The email itself isn't the problem -- all of that extra junk is the processing that's done to reindex the words from the emails that had just come in, which was batched up across multiple emails. This picture caused the Gmail devs to move that batch work to another thread, reducing tail latency from 1800ms to 100ms. This is another performance bug that it would be very difficult to track down with standard profiling tools. I've often wondered why email almost always appears quickly when I send to gmail from gmail, and it sometimes takes minutes when I send work email from outlook to outlook. My guess is that a major cause is that it's much harder for the outlook devs to track down tail latency bugs like this than it is for the gmail devs to do the same thing.

Let's look at one last performance bug before moving on to discussing what kind of visibility we need to track these down. This is a bit of a spoiler, but with this bug, it's going to be critical to see what the entire machine is doing at any given time.

This is a histogram of disk latencies on storage machines for a 64kB read, in ms. There are two sets of peaks in this graph. The ones that make sense, on the left in blue, and the ones that don't, on the right in red.

Going from left to right on the peaks that make sense, first there's the peak at 0ms for things that are cached in RAM. Next, there's a peak at 3ms. That's way too fast for the 7200rpm disks we have to transfer 64kB; the time to get a random point under the head is already (1/(7200/60)) / 2 s = 4ms. That must be the time it takes to transfer something from the disk's cache over PCIe. The next peak, at near 25ms, is the time it takes to seek to a point and then read 64kB off the disk.

Those numbers don't look so bad, but the 99%-ile latency is a whopping 696ms, and there are peaks at 250ms, 500ms, 750ms, 1000ms, etc. And these are all unreproducible -- if you go back and read a slow block again, or even replay the same sequence of reads, the slow reads are (usually) fast. That's weird! What could possibly cause delays that long? In the talk, Dick Sites says “each of you think of a guess, and you'll find you're all wrong”.

That's a trace of thirteen disks in a machine. The blue blocks are reads, and the red blocks are writes. The black lines show the time from the initiation of a transaction by the CPU until the transaction is completed. There are some black lines without blocks because some of the transactions hit in a cache and don't require actual disk activity. If we wait for a period where we can see tail latency and zoom in a bit, we'll see this:

We can see that there's a period where things are normal, and then some kind of phase transition into a period where there are 250ms gaps (4) between periods of disk activity (5) on the machine for all disks. This goes on for nine minutes. And then there's a phase transition and disk latencies go back to normal. That it's machine wide and not disk specific is a huge clue.

Using that information, Dick pinged various folks about what could possibly cause periodic delays that are a multiple of 250ms on an entire machine, and found out that the cause was kernel throttling of the CPU for processes that went beyond their usage quota. To enforce the quota, the kernel puts all of the relevant threads to sleep until the next multiple of a quarter second. When the quarter-second hand of the clock rolls around, it wakes up all the threads, and if those threads are still using too much CPU, the threads get put back to sleep for another quarter second. The phase change out of this mode happens when, by happenstance, there aren't too many requests in a quarter second interval and the kernel stops throttling the threads.

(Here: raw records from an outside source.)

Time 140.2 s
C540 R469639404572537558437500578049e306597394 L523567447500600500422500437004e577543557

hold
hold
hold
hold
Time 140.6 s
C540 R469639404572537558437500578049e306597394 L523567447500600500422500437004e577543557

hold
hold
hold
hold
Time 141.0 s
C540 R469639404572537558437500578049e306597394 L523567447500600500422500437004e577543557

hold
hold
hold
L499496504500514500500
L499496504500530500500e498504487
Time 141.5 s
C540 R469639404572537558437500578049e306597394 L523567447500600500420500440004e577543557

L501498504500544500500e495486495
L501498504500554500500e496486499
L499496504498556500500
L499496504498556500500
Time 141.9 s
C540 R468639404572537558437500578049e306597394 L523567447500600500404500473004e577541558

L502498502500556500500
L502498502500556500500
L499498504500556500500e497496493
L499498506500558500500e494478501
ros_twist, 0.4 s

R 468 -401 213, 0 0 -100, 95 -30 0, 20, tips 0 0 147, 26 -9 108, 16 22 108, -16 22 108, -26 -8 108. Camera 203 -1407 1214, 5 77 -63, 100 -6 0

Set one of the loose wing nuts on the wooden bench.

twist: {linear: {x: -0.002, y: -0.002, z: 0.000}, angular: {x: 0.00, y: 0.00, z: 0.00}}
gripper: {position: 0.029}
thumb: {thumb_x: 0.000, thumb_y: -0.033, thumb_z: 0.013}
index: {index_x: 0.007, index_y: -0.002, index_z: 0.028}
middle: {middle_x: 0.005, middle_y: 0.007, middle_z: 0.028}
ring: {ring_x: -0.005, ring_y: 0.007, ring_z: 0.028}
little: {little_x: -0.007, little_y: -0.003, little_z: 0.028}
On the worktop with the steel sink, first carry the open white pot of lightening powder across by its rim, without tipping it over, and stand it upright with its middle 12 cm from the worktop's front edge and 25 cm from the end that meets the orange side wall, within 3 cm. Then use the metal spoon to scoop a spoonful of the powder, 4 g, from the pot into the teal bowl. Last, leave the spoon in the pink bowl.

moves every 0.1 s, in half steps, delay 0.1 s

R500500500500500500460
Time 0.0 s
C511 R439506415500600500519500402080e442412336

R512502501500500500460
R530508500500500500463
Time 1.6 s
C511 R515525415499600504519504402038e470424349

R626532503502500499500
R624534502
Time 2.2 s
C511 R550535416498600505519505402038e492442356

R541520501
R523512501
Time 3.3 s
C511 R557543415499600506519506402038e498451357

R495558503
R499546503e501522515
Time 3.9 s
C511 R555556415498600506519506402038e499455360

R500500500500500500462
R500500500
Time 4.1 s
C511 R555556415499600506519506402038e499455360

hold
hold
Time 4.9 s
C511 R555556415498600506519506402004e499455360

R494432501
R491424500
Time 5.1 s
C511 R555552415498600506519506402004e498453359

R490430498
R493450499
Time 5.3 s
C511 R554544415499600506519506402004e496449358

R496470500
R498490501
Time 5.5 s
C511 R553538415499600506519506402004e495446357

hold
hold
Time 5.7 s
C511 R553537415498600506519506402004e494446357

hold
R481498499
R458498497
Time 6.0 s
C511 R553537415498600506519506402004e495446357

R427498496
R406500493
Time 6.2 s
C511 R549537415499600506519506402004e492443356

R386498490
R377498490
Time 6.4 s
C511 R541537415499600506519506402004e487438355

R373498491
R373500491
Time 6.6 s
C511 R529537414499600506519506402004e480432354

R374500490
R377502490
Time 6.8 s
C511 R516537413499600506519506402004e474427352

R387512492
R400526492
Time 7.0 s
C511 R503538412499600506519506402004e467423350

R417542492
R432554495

After finding the cause, an engineer found that this was happening on 25% of disk servers at Google, for an average of half an hour a day, with periods of high latency as long as 23 hours. This had been happening for three years³. Dick Sites says that fixing this bug paid for his salary for a decade. This is another bug where traditional sampling profilers would have had a hard time. The key insight was that the slowdowns were correlated and machine wide, which isn't something you can see in a profile.

One question you might have is, is this because of some flaw in existing profilers, or can profilers provide enough information that you don't need to use tracing tools to track down rare, long-tail, performance bugs? I've been talking to Xi Yang about this, who had an ISCA 2015 paper and talk describing some of his work. He and his collaborators have done a lot more since publishing the paper, but the paper still contains great information on how far a profiling tool can be pushed. As Xi explains in his talk, one of the fundamental limits of a sampling profiler is how often you can sample.

This is a graph of the number of the number of executed instructions per clock (IPC) over time in Lucene, which is the core of Elasticsearch.

At 1kHz, which is the default sampling interval for perf, you basically can't see that anything changes over time at all. At 100kHz, which is as fast as perf runs, you can tell something is going on, but not what. The 10MHz graph is labeled SHIM because that's the name of the tool presented in the paper. At 10MHz, you get a much better picture of what's going on (although it's worth noting that 10MHz is substantially lower resolution than you can get out of some tracing frameworks).

If we look at the IPC in different methods, we can see that we're losing a lot of information at the slower sampling rates:

This is the top 10 hottest methods Lucene ranked by execution time; these 10 methods account for 74% of the total execution time. With perf, it's hard to tell which methods have low IPC, i.e., which methods are spending time stalled. But with SHIM, we can clearly see that there's one method that spends a lot of time waiting, #4.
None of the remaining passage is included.